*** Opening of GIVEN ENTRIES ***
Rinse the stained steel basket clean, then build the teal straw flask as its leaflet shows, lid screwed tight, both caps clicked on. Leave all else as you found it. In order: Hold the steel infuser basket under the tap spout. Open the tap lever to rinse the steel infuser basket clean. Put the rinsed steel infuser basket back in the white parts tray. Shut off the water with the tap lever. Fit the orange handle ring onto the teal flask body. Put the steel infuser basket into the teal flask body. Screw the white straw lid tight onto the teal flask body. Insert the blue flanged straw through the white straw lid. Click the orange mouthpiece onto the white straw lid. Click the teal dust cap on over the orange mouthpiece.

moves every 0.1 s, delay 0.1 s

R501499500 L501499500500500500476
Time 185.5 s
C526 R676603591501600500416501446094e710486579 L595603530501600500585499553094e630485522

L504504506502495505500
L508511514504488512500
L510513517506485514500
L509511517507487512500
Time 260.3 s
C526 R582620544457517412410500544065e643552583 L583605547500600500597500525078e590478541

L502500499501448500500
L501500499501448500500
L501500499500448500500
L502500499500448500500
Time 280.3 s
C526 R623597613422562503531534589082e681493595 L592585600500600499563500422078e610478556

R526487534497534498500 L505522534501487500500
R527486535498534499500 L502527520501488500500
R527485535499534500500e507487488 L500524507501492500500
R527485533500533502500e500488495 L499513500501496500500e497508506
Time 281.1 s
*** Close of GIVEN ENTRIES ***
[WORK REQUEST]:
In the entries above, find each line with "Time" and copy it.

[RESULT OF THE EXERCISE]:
Time 185.5 s
Time 260.3 s
Time 280.3 s
Time 281.1 s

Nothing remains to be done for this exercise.